Для этого у него хватало оснований. Природа проявила к нему мало щедрости: низкорослый, хилый, он вызывал насмешку своим сходством с обезьяной — насмешку тревожную и обычно злую, потому что его странный сверкающий взгляд смущал и предвещал появление личности, стоящей много выше обычного уровня. В какой-то мере этот неприятный, но притягательный облик можно увидеть в его портретах, сделанных в зрелом возрасте: на одном из них изображен человек весьма тщедушный, затерявшийся в ворохе роскошных шелков, но его напряженная экспрессивность говорит о том, что внешнее впечатление слабости ложно; а душа его просматривается в удивительном портрете, сделанном на чехле от веничка для сбивания чая: да, это возвышенная ложь, но она настолько правдива — ведь в отношении Хидэёси воображаемое иногда выглядит более истинным, чем реальное!

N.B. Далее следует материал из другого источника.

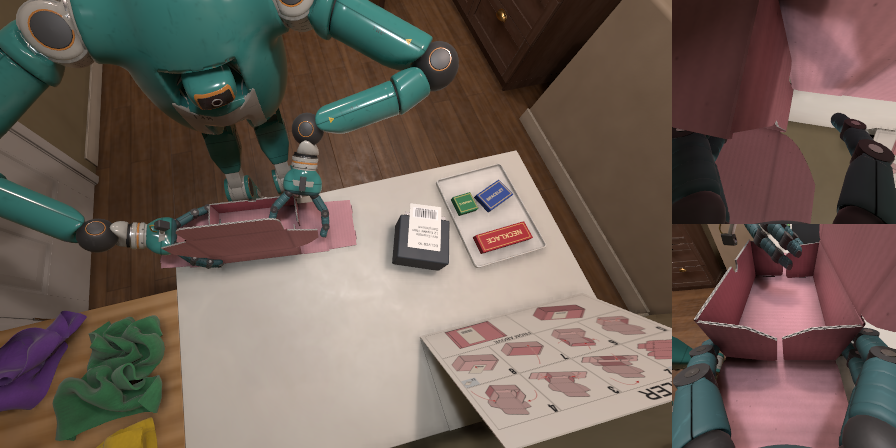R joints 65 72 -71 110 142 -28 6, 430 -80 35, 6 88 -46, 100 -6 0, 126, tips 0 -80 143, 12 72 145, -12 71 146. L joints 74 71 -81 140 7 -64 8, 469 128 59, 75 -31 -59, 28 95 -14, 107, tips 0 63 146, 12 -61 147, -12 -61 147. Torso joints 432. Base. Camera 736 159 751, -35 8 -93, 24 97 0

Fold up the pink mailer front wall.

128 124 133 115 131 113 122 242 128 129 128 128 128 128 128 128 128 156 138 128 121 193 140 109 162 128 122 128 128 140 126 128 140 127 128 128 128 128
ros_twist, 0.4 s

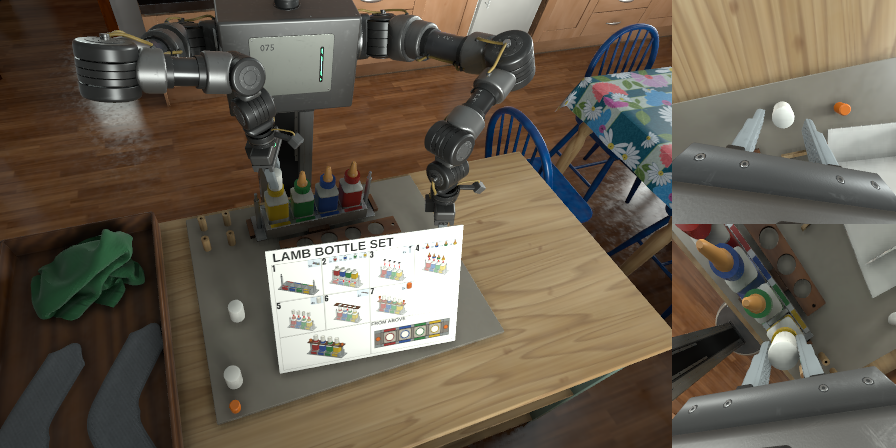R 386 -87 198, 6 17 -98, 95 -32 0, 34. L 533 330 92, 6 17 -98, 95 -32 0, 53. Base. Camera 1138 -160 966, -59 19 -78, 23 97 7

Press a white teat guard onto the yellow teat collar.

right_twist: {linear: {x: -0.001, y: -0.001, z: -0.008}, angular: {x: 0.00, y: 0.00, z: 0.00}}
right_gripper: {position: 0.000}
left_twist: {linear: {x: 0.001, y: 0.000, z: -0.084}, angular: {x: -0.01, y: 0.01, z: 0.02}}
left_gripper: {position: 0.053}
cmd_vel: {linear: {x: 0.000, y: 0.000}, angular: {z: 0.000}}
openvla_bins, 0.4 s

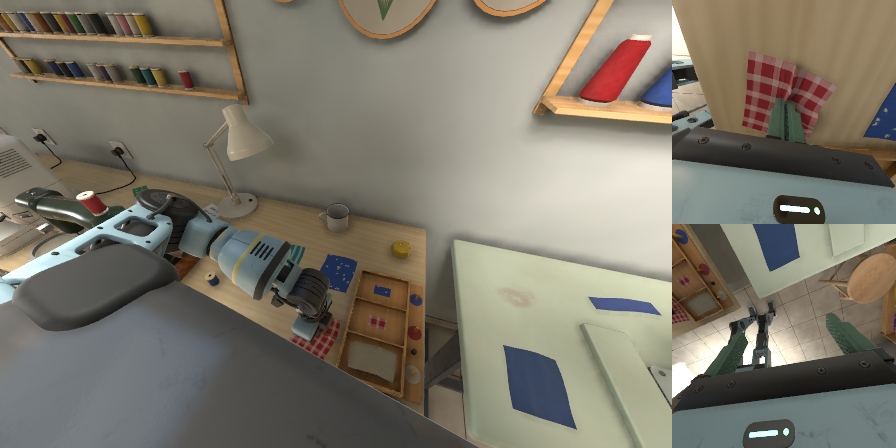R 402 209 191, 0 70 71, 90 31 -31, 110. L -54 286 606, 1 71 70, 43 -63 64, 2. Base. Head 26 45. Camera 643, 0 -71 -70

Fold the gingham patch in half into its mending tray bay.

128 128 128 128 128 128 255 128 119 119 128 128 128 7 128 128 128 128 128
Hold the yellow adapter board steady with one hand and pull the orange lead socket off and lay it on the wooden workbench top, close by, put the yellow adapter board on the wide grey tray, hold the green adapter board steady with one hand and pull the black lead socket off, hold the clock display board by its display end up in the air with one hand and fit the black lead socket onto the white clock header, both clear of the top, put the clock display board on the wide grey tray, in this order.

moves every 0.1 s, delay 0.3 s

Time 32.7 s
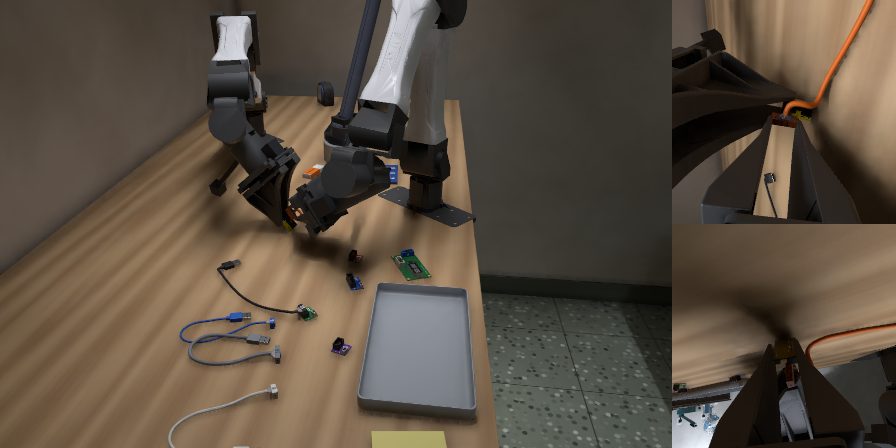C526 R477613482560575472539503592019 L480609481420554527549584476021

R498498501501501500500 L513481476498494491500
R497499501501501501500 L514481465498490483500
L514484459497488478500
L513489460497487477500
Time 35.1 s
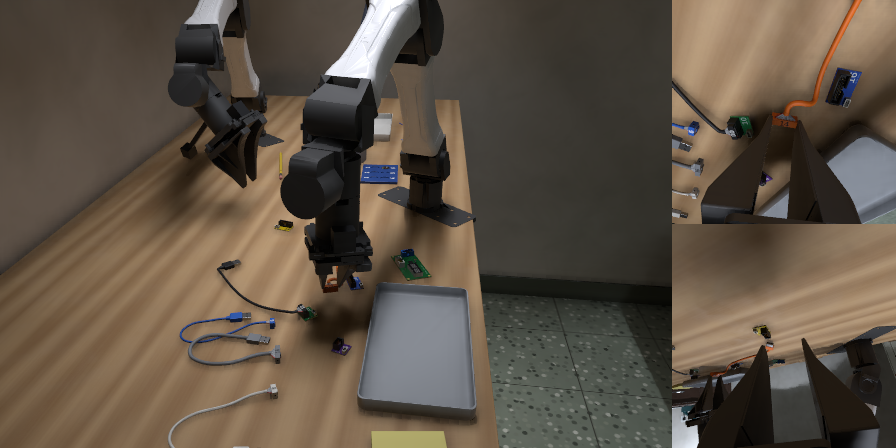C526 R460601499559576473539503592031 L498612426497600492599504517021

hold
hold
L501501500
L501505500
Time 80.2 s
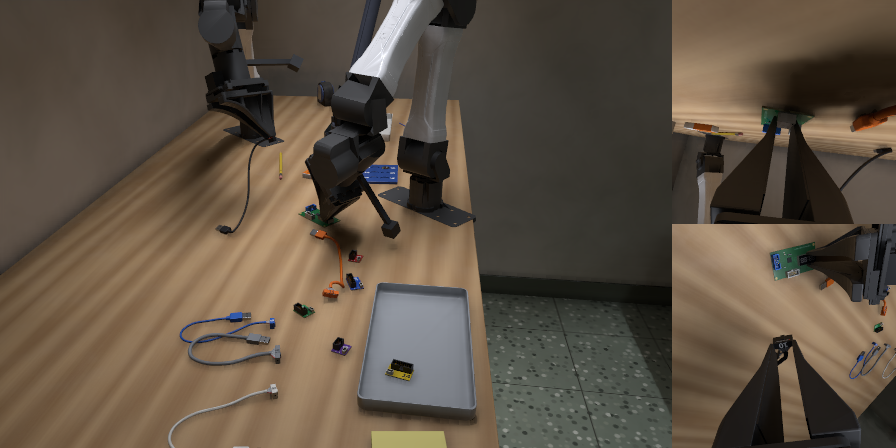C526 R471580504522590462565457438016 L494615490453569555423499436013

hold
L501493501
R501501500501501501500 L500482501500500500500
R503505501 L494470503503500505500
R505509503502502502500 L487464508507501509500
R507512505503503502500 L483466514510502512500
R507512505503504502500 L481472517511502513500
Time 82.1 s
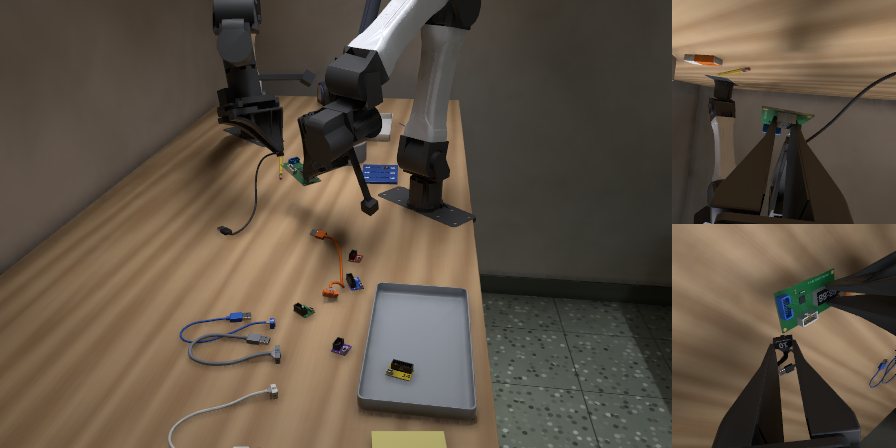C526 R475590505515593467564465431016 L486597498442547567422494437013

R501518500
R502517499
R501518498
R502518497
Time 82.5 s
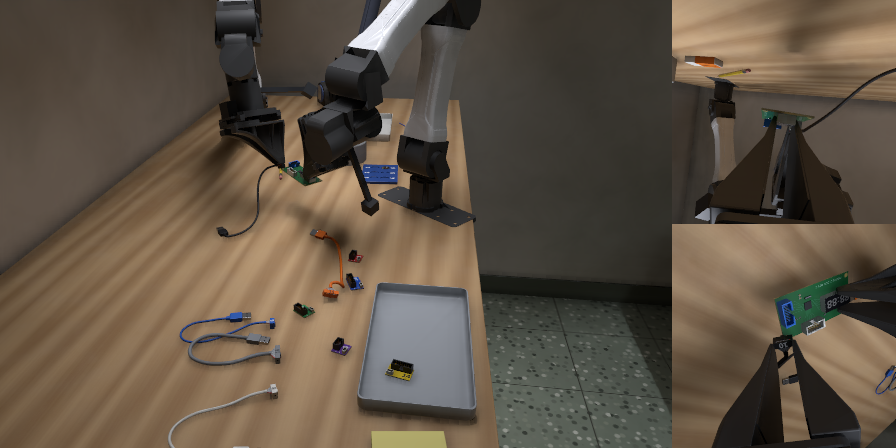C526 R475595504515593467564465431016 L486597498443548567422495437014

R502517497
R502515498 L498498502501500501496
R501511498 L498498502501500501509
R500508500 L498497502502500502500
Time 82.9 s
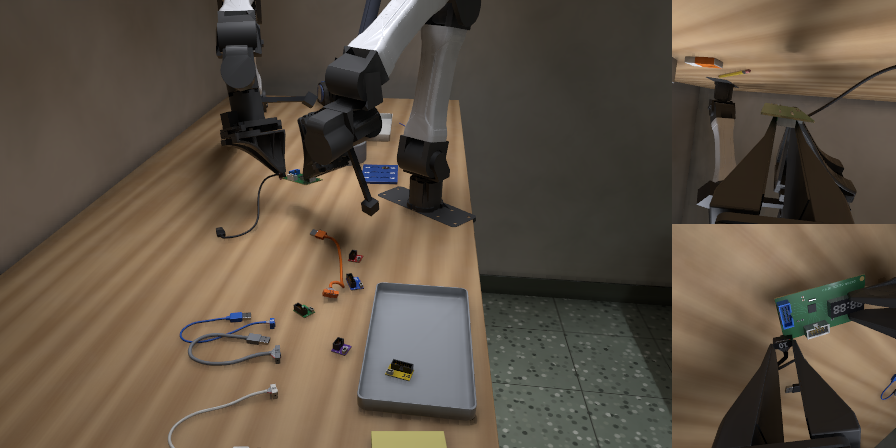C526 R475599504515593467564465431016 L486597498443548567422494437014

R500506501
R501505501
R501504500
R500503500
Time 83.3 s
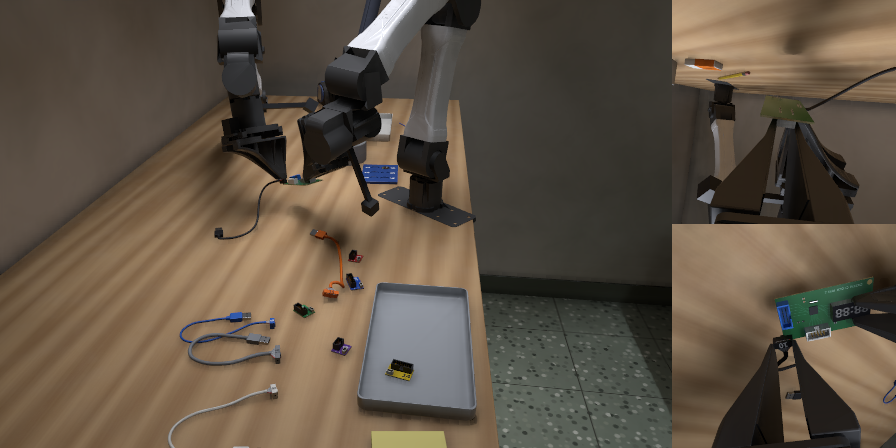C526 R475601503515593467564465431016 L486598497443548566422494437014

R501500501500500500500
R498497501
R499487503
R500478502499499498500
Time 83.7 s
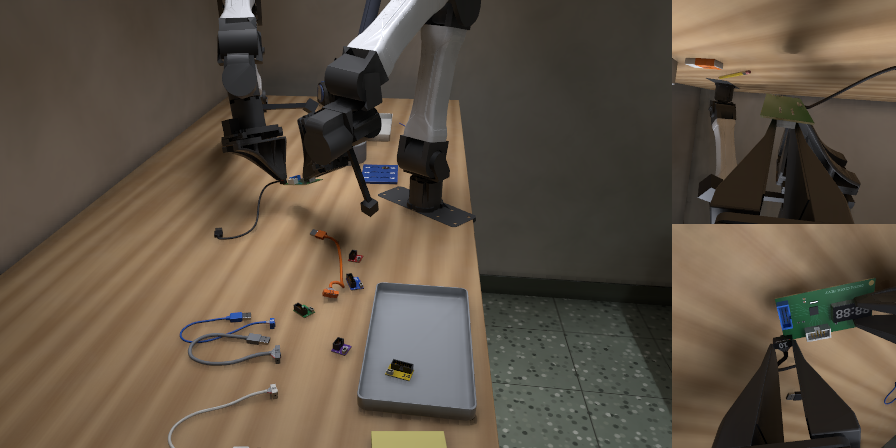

По обычному закону компенсации ребенок был наделен и бурным темпераментом. Чтобы внушить ему хоть какие-то азы дисциплины, родственники поместили его на пансион в буддийский монастырь, принадлежавший популярной секте Чистой Земли (Дзёдосю): она учила, что после смерти души верующих смогут возродиться в Западном раю, раю Будды Амиды. И вот Токитиро на пансионе у монахов, в загадочном заведении, от которого несомненно навсегда сохранилось только название — Комёдзи. Но Токитиро не любил учиться и еще меньше уважал статус монаха, который как сын народа считал бесполезным для общества и даже унизительным; ужасный ребенок, гениальный тупица, чей талант заурядные люди не могли разглядеть! Это, конечно, литературное клише, но оно ближе к истине, чем кажется: воины, полностью поглощенные освоением и совершенствованием своего искусства — которое лишь одно гарантирует им сохранение жизни и чести, — лучше владеют оружием, чем кисточкой, что всегда будет выдавать и каллиграфия Хидэёси, чаще всего обходящаяся без сложных китайских иероглифов и предпочитающая разговорный язык; он будет проявлять изящество лишь в письмах женщинам, заимствуя, по моде того времени, женский язык двора (но было бы бесполезно искать у него черты «серьезной», мужской культуры, которую питало обширное знакомство с литературой в китайском духе). Дети простых самураев, обычных вассалов (кэраи), всегда готовые защитить свою хрупкую жизнь, раньше времени ожесточившиеся из-за крайне сурового воспитания тела и чувств, сохраняли в сердце мало места для нежности, как и для изящной словесности, — их школа была нелегкой, равно как и школа крестьянского мира, из которого многие из них вышли.
Итак, юный Токитиро скучал, вынашивал мысль о бунте и не желал интересоваться символикой ритуала, требования которого, нелепые на его взгляд, отталкивали его. В результате случилось неприятное происшествие, о котором его биографы или агиографы эпохи Эдо рассказывают с удовольствием и определенной враждебностью к буддизму: все они были просвещенными людьми XVII века, эпохи торжествующего рационального конфуцианства, хотя среди народа еще оставались рьяные приверженцы буддийской религии. Токитиро было поручено каждый день приносить в жертву пищу одной красивой статуе — образу света, Амиде из позолоченного дерева. Но монашку опротивела эта повинность, и поэтому он проникся ненавистью к божеству. Однажды он заговорил со статуей и заявил ей, что она не съест продукты, поставленные перед ней, — только такой поступок в его глазах подтвердил бы присутствие какого-либо божества. Статуя не шелохнулась. Тогда Токитиро охватил лютый гнев, захлестнувший его, как глубинная волна. Он схватил подсвечник и изо всех сил ударил неодушевленного бога. После его неистовых ударов сначала по полу покатилась голова, потом обрушилось тело, и его деревянные конечности издали громкий треск. Шум, крики и ярость: прибежали монахи, призвали на помощь всех святых буддийского рая и изгнали иконоборца. Сколько лет молитвы понадобится ему, чтобы искупить столь тяжкое кощунство? Срочно обратились к семье, и маленькое чудовище было ей возвращено; добрые монахи, не сознавая этого, несомненно исполнили самый дорогой из своих тайных обетов.